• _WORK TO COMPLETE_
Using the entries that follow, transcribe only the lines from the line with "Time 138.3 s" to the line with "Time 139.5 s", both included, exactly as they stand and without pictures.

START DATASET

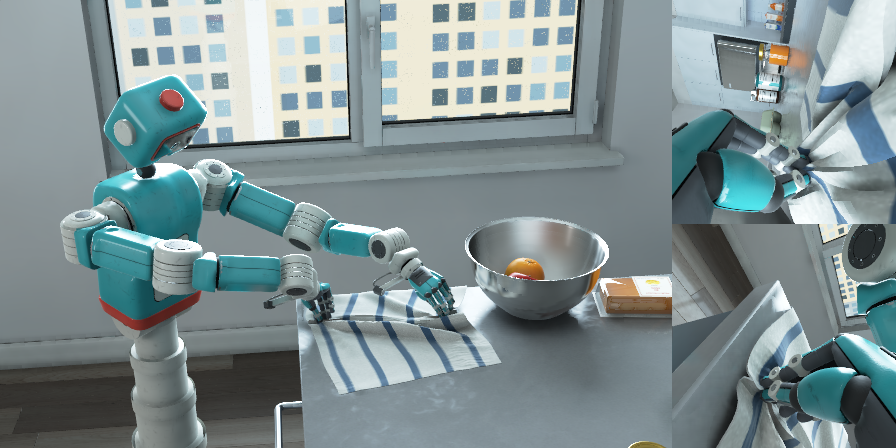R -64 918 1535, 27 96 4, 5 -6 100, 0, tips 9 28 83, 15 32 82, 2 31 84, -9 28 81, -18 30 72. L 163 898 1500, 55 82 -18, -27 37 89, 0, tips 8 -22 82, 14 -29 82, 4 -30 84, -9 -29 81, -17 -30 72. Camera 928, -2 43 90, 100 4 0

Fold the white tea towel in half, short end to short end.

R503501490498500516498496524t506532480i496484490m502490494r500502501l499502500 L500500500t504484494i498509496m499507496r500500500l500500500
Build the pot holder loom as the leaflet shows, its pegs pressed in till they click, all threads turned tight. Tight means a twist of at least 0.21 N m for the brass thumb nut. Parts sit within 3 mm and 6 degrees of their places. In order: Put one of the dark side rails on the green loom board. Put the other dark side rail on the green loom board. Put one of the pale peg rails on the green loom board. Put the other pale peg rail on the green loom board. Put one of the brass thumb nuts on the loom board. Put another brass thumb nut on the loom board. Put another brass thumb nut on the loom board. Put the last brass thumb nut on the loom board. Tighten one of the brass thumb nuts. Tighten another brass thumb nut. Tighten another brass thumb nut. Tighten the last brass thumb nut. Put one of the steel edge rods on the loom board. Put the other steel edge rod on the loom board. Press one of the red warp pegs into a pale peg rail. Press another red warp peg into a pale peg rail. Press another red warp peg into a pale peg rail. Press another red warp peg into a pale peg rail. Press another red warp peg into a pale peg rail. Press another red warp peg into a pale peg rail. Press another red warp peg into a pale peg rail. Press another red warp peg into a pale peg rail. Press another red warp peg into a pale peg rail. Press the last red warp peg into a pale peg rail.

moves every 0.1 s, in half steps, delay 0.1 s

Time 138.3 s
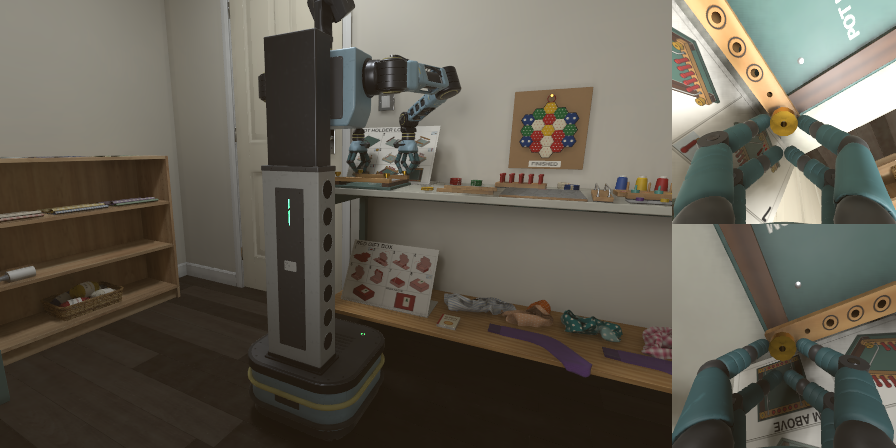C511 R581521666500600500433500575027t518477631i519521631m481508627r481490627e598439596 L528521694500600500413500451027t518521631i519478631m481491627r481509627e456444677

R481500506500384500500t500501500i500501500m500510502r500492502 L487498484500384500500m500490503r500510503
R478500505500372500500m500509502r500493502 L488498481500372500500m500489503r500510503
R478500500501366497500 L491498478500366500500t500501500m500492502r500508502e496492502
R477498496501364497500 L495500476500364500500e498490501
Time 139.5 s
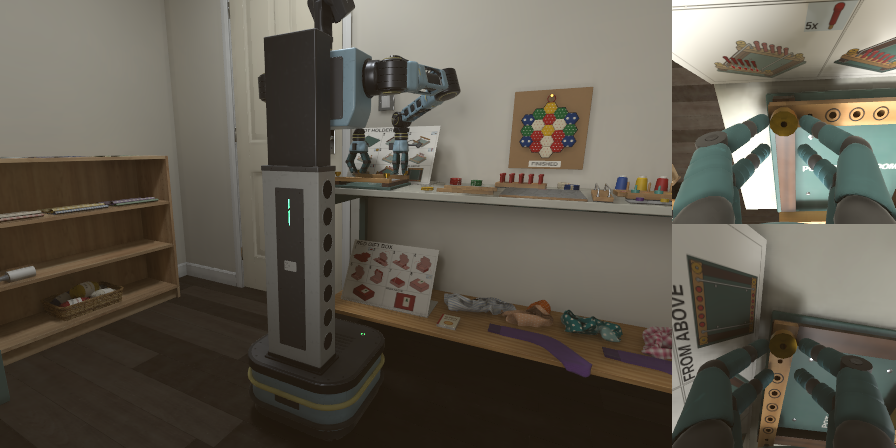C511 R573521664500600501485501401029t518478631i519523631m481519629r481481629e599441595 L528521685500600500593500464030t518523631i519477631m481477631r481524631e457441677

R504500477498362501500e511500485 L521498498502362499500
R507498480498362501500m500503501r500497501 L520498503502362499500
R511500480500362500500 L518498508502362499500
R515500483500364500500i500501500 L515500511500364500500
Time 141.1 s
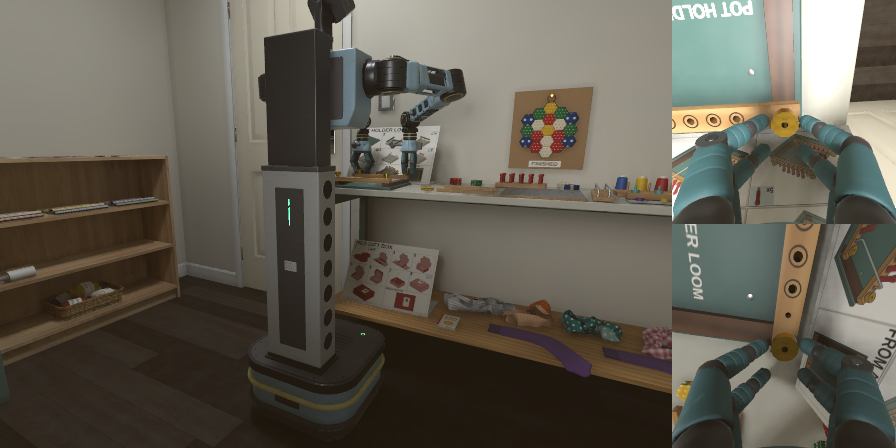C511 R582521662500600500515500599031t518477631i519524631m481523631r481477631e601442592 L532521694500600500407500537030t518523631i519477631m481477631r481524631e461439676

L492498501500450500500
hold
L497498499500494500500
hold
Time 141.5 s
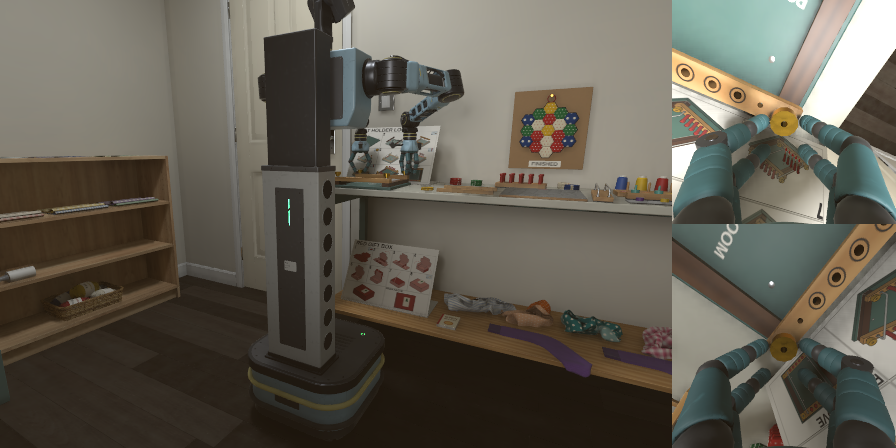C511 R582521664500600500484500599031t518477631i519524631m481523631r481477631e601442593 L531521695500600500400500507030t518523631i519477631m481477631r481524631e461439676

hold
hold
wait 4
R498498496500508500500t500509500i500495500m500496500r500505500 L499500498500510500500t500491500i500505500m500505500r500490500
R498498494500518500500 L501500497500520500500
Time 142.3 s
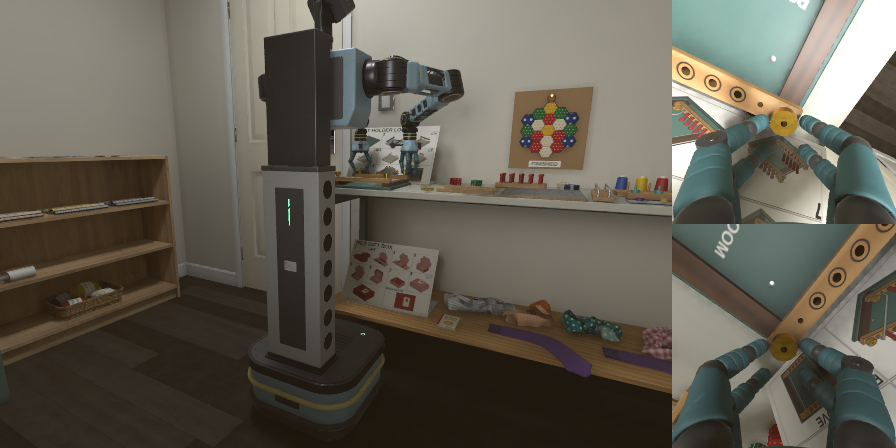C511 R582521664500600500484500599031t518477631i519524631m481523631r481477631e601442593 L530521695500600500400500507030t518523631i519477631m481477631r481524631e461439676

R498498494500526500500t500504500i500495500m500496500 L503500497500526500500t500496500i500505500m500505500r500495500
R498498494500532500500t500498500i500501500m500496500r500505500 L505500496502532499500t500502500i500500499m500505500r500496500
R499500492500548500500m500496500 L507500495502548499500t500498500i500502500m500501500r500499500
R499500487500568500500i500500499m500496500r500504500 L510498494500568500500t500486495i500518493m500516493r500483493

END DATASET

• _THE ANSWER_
Time 138.3 s
C511 R581521666500600500433500575027t518477631i519521631m481508627r481490627e598439596 L528521694500600500413500451027t518521631i519478631m481491627r481509627e456444677

R481500506500384500500t500501500i500501500m500510502r500492502 L487498484500384500500m500490503r500510503
R478500505500372500500m500509502r500493502 L488498481500372500500m500489503r500510503
R478500500501366497500 L491498478500366500500t500501500m500492502r500508502e496492502
R477498496501364497500 L495500476500364500500e498490501
Time 139.5 s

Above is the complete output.